Since the beginning of the project, we have focused on uncovering the metabolic weaknesses of cancer by studying the tumor microenvironment (TME). To achieve this, we developed innovative tools like Dual Ribosome Profiling (DualRP) and diricore, which allow us to explore the metabolic interactions between cancer cells and the surrounding stromal cells. These tools help us understand how cancer cells depend on specific amino acids to grow and survive. DualRP, in particular, enables us to analyze the gene activity of two interacting cell populations within the TME at the same time, giving us valuable insights into how cancer adapts to its environment.

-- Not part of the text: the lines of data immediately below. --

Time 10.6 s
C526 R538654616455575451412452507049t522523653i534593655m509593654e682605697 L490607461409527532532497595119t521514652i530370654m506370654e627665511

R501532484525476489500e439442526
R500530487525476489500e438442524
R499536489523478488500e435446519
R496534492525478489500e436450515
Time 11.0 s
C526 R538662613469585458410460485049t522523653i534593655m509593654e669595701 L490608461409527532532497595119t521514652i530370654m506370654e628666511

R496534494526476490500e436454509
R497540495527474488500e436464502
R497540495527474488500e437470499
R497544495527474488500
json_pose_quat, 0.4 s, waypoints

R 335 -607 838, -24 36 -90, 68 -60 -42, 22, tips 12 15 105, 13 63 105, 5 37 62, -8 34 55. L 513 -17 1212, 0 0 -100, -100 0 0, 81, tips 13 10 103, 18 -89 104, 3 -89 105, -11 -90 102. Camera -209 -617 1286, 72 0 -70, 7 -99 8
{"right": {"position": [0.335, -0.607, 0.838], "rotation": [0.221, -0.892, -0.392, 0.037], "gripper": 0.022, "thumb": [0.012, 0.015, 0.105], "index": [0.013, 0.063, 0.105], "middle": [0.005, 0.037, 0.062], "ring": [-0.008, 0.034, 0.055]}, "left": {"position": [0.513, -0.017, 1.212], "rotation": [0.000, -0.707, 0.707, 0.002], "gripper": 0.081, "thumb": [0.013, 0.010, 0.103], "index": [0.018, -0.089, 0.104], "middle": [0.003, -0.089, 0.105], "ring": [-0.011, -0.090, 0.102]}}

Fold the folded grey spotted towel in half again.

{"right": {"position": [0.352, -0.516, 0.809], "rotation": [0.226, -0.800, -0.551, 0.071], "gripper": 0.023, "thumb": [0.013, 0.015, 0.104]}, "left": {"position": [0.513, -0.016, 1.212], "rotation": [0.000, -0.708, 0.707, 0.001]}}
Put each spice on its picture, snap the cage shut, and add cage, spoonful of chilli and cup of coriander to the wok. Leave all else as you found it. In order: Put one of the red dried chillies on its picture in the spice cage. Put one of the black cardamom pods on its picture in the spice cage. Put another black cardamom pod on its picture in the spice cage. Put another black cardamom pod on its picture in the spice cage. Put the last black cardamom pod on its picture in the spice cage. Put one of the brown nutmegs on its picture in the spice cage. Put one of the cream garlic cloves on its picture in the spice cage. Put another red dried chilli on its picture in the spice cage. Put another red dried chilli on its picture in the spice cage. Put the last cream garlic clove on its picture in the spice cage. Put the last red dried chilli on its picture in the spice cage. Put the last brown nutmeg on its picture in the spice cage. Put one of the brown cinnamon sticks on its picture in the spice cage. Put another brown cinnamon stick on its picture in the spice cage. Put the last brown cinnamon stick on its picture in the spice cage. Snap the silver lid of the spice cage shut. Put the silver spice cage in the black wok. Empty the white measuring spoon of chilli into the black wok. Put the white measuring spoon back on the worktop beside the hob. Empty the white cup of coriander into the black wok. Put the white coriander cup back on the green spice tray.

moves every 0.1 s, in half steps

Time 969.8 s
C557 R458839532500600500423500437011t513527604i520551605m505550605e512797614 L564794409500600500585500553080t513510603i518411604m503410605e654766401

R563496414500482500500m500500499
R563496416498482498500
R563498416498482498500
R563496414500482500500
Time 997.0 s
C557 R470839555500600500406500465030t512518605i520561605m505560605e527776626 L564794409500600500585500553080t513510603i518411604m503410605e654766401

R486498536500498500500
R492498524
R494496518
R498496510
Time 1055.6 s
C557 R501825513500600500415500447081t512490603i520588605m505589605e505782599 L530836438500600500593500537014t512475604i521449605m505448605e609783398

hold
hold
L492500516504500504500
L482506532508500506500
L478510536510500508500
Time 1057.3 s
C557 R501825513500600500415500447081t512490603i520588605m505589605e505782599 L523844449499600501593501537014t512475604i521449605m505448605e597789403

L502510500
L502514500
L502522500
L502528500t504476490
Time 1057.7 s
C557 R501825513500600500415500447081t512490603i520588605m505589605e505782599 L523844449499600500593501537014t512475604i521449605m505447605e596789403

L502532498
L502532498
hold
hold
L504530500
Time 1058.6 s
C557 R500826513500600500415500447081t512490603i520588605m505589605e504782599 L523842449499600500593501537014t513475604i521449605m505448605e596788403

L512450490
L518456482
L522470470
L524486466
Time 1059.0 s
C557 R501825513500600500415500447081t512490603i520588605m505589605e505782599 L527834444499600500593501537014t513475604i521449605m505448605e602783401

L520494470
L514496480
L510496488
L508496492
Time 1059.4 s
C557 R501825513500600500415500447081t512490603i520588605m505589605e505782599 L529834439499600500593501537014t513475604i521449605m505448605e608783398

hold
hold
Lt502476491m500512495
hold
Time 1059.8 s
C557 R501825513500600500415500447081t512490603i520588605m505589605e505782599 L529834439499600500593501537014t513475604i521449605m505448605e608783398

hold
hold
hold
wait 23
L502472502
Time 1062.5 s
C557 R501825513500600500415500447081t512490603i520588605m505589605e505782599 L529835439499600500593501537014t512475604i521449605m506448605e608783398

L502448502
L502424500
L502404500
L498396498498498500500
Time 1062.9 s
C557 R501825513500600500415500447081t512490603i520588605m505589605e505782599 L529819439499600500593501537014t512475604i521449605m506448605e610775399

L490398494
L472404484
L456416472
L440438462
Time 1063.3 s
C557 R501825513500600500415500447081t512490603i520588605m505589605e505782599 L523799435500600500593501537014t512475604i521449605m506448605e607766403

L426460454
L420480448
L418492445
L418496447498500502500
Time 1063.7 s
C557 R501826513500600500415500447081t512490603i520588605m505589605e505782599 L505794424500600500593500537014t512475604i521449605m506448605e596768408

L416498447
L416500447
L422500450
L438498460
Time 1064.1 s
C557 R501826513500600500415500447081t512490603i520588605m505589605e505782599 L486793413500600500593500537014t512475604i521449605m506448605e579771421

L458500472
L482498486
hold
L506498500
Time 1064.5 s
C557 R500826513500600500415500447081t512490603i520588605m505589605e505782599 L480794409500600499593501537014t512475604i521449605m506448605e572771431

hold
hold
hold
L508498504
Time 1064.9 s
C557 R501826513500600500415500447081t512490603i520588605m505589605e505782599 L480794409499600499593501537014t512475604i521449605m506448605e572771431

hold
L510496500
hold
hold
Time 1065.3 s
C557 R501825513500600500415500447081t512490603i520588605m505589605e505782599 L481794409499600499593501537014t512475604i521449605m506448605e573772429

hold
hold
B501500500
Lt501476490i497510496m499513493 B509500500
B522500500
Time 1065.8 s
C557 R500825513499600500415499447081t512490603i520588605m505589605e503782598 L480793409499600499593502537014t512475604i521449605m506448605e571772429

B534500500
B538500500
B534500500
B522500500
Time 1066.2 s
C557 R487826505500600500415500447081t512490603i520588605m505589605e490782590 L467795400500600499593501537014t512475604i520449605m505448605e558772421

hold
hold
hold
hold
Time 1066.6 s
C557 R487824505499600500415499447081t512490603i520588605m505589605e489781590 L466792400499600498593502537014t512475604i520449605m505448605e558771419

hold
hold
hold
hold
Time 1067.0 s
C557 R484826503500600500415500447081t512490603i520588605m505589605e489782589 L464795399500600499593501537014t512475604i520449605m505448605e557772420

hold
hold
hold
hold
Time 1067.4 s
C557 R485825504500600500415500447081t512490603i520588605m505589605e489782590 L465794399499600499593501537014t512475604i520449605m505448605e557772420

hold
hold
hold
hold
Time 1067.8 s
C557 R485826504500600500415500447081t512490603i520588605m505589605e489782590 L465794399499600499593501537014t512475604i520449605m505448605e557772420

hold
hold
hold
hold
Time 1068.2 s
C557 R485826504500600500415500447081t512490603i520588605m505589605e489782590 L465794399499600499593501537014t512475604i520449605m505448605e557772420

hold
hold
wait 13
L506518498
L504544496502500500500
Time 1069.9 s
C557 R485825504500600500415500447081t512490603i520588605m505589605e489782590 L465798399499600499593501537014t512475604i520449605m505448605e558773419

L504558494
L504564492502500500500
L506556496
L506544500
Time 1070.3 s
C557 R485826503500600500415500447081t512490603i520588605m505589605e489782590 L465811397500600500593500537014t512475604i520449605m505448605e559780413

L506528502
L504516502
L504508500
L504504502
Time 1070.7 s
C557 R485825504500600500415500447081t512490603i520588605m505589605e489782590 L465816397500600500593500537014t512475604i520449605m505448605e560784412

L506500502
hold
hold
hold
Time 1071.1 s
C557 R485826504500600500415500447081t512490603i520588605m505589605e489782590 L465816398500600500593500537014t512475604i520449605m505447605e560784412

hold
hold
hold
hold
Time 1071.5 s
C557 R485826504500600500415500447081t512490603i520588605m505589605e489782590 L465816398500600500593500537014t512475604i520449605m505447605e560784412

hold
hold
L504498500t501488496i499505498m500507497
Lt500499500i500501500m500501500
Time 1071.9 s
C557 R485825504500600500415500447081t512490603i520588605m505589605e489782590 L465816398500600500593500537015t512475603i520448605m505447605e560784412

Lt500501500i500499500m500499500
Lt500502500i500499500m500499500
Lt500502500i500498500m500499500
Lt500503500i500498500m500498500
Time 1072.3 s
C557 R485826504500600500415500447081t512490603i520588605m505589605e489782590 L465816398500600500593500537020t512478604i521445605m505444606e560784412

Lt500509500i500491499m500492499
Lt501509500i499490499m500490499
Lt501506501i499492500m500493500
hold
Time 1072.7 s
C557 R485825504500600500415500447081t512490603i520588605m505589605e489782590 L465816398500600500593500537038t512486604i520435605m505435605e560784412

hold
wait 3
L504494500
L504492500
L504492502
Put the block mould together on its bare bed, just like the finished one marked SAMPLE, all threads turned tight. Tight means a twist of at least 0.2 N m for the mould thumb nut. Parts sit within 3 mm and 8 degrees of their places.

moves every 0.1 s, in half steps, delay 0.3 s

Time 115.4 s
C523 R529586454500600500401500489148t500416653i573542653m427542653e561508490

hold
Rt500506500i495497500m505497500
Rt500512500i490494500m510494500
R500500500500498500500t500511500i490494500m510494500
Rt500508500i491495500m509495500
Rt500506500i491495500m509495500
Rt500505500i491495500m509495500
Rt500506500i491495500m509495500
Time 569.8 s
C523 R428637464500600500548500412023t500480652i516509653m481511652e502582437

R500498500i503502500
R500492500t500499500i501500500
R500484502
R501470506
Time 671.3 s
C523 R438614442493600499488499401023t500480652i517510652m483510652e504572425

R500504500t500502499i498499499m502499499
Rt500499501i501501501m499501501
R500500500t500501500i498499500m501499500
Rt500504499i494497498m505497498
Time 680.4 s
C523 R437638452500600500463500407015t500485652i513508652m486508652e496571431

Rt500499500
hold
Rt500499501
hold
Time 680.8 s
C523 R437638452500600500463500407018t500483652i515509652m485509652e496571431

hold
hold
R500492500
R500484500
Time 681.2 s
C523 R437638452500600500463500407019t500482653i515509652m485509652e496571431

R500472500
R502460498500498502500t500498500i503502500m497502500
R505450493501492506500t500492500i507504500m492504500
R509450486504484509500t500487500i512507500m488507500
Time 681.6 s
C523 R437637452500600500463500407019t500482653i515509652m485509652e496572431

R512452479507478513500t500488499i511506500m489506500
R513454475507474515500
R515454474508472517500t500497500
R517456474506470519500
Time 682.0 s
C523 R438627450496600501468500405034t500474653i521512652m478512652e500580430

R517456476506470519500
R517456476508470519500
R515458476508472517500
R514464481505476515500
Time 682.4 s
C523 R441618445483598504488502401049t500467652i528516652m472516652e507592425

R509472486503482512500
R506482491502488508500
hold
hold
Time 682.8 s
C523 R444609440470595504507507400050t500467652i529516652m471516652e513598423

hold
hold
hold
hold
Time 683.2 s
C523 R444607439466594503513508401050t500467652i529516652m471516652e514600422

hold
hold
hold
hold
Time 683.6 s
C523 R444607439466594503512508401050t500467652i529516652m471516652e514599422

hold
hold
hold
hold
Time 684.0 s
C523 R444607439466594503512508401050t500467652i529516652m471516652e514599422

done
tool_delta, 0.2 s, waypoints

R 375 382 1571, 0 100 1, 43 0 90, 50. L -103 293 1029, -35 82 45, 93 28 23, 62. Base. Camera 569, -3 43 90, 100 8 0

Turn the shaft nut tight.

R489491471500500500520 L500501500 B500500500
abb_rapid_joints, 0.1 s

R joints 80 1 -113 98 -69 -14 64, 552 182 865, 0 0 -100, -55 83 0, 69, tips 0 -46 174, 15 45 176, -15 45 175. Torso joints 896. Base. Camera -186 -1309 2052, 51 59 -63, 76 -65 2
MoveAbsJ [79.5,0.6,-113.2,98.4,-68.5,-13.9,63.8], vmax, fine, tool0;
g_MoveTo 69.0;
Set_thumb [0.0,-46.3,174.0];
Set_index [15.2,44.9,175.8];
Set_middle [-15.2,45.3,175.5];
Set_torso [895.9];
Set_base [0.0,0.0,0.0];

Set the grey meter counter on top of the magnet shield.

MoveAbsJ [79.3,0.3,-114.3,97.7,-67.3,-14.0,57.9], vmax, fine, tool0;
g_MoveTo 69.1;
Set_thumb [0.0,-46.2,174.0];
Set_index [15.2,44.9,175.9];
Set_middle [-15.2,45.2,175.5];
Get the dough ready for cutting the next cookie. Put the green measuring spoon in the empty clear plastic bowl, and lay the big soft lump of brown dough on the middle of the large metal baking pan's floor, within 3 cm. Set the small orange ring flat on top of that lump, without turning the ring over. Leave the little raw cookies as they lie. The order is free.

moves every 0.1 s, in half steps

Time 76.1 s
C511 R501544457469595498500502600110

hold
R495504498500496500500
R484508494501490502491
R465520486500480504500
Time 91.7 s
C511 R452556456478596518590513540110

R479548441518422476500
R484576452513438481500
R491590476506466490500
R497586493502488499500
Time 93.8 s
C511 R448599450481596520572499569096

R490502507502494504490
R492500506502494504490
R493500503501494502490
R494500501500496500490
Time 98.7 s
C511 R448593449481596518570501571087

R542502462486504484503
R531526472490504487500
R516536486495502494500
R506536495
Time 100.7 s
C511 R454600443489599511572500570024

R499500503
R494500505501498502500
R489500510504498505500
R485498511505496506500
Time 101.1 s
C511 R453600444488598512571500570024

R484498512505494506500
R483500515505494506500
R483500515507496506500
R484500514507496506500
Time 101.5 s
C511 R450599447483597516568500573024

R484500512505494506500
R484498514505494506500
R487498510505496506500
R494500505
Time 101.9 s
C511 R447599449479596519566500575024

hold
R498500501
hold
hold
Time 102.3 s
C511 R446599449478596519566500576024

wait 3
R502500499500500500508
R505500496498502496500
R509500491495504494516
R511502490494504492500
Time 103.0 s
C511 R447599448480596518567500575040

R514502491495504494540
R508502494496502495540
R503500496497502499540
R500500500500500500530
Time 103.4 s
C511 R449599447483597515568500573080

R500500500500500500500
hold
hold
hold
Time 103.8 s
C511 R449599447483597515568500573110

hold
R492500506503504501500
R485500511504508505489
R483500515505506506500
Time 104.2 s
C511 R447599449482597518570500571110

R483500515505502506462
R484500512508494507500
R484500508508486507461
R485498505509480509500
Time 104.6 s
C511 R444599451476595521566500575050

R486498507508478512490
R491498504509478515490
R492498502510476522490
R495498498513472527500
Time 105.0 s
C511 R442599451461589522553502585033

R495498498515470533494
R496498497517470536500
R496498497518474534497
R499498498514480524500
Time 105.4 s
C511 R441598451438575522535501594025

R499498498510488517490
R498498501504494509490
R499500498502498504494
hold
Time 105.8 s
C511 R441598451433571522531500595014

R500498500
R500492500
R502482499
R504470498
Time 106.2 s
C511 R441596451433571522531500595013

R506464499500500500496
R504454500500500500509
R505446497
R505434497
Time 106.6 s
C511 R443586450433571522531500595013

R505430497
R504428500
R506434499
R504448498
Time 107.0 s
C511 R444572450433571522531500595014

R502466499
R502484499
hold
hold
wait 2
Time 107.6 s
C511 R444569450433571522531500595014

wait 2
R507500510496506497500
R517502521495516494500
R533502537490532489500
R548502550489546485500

One of our significant findings was that cancer cells and fibroblasts, which support the tumor, experience shortages of key amino acids, such as alanine and glycine, under low glucose conditions. However, when these cells are co-cultured, they manage to overcome this shortage by activating a specific signaling pathway, allowing them to produce the nutrients they need to make proteins. Additionally, we developed mouse models that let us examine different cell types' interactions and metabolic activities in a more natural, living environment. This has been crucial in discovering how amino acid restrictions can affect immune cells, particularly T-cells, during cancer treatment with checkpoint inhibitors. Our research showed that when T-cells lack certain amino acids, their ability to respond to cancer therapies weakens.
Our findings are being shared through scientific publications and conferences, contributing to the broader understanding of cancer metabolism. Moving forward, we aim to develop new therapies that target these metabolic weaknesses, with the hope of improving cancer treatments and overcoming drug resistance. This research sets the stage for future innovations in cancer therapy by shedding light on the complex metabolic interactions within the TME.
Overall, the project has advanced our understanding of the TME's metabolic complexities, setting the stage for future therapeutic innovations in cancer treatment.